Jan Niklas Böhm*, Marius Keute*, Alica Guzmán, Sebastian Damrich, Andrew Draganov, Dmitry Kobak
This is the repository accompanying the paper: “Node Embeddings via Neighbor Embeddings” (TMLR, 2025). It holds all of the code that was used for the experiments, as well as the code for plotting and constructing the table.
Please cite the following paper:
@article{boehm2025node,
title={Node Embeddings via Neighbor Embeddings},
author={Jan Niklas Böhm and Marius Keute and Alica Guzmán and Sebastian Damrich and Andrew Draganov and Dmitry Kobak},
year={2025},
journal={Transactions of Machine Learning Research},
}Graph layouts and node embeddings are two distinct paradigms for non-parametric graph representation learning. In the former, nodes are embedded into 2D space for visualization purposes. In the latter, nodes are embedded into a high-dimensional vector space for downstream processing. State-of-the-art algorithms for these two paradigms, force-directed layouts and random-walk-based contrastive learning (such as DeepWalk and node2vec), have little in common. In this work, we show that both paradigms can be approached with a single coherent framework based on established neighbor embedding methods. Specifically, we introduce graph t-SNE, a neighbor embedding method for two-dimensional graph layouts, and graph CNE, a contrastive neighbor embedding method that produces high-dimensional node representations by optimizing the InfoNCE objective. We show that both graph t-SNE and graph CNE strongly outperform state-of-the-art algorithms in terms of local structure preservation, while being conceptually simpler.

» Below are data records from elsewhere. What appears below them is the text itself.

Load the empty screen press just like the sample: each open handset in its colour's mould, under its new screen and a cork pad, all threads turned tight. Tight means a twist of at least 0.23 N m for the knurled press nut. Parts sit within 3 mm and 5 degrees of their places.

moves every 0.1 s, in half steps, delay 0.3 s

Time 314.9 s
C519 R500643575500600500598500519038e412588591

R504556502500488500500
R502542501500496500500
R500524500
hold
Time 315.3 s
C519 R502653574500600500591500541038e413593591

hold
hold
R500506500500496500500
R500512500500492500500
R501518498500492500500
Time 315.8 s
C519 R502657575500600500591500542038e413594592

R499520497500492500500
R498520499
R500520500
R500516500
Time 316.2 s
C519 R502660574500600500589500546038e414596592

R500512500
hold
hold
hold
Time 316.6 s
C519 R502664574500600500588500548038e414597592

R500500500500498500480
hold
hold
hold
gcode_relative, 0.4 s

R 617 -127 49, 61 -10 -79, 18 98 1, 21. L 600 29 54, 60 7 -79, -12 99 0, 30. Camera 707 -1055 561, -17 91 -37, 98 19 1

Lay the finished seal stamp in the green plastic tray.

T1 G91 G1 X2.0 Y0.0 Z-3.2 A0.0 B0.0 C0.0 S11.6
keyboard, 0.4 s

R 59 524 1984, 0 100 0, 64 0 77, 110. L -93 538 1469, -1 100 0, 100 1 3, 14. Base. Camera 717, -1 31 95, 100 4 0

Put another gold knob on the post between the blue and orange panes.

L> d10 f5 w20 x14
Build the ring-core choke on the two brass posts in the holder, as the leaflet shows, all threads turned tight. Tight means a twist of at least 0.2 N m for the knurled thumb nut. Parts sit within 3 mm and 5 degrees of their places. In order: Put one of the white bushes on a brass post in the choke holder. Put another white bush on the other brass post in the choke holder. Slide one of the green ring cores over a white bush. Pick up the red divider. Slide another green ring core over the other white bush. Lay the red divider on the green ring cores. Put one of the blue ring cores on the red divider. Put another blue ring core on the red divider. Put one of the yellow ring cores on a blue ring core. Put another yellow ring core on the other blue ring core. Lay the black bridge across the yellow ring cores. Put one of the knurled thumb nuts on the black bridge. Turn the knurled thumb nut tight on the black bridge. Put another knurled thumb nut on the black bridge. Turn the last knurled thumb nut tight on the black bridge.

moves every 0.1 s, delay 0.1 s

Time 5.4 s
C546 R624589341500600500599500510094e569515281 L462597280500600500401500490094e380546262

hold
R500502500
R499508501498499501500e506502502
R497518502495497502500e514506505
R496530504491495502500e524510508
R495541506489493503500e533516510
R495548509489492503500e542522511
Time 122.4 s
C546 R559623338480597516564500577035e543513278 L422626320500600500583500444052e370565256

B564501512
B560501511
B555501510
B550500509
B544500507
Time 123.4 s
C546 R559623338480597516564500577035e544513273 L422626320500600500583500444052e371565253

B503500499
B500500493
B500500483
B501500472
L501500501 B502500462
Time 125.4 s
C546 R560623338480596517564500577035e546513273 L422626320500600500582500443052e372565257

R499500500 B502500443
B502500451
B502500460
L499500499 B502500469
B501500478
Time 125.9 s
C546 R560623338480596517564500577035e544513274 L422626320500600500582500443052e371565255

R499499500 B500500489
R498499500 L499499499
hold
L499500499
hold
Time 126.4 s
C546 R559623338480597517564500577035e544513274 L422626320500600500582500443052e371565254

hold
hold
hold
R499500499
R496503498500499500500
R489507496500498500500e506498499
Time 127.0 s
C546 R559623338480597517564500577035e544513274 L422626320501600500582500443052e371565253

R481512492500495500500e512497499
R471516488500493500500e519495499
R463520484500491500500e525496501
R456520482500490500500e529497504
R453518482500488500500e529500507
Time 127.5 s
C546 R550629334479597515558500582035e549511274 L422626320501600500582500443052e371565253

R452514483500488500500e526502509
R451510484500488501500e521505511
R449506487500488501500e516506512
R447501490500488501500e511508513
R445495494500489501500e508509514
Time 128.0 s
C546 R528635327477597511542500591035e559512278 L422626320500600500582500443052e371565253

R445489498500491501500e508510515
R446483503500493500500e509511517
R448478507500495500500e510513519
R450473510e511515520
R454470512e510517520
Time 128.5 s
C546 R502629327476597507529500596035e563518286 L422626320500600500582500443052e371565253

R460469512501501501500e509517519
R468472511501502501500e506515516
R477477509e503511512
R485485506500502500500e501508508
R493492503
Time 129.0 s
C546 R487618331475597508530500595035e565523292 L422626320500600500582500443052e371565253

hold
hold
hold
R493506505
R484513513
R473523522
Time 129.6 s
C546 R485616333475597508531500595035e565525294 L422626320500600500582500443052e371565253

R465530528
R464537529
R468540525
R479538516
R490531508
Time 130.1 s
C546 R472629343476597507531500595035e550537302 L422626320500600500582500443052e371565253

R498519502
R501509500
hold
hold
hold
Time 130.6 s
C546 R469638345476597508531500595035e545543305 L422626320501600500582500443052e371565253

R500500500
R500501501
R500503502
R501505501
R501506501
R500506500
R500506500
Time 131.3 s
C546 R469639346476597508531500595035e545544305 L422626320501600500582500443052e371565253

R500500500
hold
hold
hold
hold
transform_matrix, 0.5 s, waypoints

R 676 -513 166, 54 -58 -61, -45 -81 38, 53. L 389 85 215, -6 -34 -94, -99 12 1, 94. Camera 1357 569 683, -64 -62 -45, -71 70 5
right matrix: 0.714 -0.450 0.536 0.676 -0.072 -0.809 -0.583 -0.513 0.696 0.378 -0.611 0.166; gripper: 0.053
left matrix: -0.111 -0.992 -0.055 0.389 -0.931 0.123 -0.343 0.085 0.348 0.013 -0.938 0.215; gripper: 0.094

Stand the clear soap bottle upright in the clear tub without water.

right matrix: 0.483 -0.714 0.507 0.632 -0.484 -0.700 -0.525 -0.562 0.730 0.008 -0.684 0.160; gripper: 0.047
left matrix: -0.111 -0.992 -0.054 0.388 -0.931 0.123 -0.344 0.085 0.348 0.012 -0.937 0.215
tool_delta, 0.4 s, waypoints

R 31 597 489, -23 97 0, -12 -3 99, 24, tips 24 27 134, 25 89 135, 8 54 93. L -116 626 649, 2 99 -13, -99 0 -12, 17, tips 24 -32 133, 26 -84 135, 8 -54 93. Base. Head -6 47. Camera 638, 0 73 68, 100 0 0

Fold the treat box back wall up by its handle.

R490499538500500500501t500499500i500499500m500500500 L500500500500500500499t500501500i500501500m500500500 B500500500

The structure of the repository is as follows:
.
├── bin
├── dataframes
├── media
├── runs
└── src/nik_graphs
The code is contained in src/nik_graphs. The experiment results are
all stored in a hierarchy within runs. Aggregates of those
experiments are then collected in dataframes (which consists mostly
of .parquet and .h5 files). In media all of the output files
are stored. The folder bin holds code to create some binaries that
are used for the experiments or for plotting. The repository does not
hold any of these files (except for the source code). You can find
the plots and experimental data in the releases
section of
this repository.
The experiments are launched with the script launch.py (in
src/nik_graphs/). It takes two arguments, --path and --outfile.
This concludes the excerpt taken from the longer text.